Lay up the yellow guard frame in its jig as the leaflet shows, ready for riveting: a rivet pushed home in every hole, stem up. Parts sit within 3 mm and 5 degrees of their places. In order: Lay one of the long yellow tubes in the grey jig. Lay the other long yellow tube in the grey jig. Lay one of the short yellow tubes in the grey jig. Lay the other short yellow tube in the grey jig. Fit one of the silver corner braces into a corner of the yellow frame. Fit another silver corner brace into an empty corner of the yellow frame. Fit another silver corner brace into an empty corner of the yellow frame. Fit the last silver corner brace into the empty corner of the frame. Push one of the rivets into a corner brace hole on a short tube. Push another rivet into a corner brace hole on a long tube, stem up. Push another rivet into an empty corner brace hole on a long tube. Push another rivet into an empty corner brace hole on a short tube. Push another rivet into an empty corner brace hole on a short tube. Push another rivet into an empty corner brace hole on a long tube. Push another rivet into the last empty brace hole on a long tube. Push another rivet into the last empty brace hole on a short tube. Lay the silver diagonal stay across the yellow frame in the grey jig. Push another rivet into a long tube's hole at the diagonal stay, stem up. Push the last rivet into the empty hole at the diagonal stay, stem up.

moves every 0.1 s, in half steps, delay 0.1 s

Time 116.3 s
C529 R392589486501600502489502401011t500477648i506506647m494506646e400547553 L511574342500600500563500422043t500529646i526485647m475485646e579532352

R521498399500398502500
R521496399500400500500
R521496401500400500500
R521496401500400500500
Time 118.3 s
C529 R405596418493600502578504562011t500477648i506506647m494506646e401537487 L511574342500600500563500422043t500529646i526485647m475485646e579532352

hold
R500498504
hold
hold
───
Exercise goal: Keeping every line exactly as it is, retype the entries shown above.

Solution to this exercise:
Lay up the yellow guard frame in its jig as the leaflet shows, ready for riveting: a rivet pushed home in every hole, stem up. Parts sit within 3 mm and 5 degrees of their places. In order: Lay one of the long yellow tubes in the grey jig. Lay the other long yellow tube in the grey jig. Lay one of the short yellow tubes in the grey jig. Lay the other short yellow tube in the grey jig. Fit one of the silver corner braces into a corner of the yellow frame. Fit another silver corner brace into an empty corner of the yellow frame. Fit another silver corner brace into an empty corner of the yellow frame. Fit the last silver corner brace into the empty corner of the frame. Push one of the rivets into a corner brace hole on a short tube. Push another rivet into a corner brace hole on a long tube, stem up. Push another rivet into an empty corner brace hole on a long tube. Push another rivet into an empty corner brace hole on a short tube. Push another rivet into an empty corner brace hole on a short tube. Push another rivet into an empty corner brace hole on a long tube. Push another rivet into the last empty brace hole on a long tube. Push another rivet into the last empty brace hole on a short tube. Lay the silver diagonal stay across the yellow frame in the grey jig. Push another rivet into a long tube's hole at the diagonal stay, stem up. Push the last rivet into the empty hole at the diagonal stay, stem up.

moves every 0.1 s, in half steps, delay 0.1 s

Time 116.3 s
C529 R392589486501600502489502401011t500477648i506506647m494506646e400547553 L511574342500600500563500422043t500529646i526485647m475485646e579532352

R521498399500398502500
R521496399500400500500
R521496401500400500500
R521496401500400500500
Time 118.3 s
C529 R405596418493600502578504562011t500477648i506506647m494506646e401537487 L511574342500600500563500422043t500529646i526485647m475485646e579532352

hold
R500498504
hold
hold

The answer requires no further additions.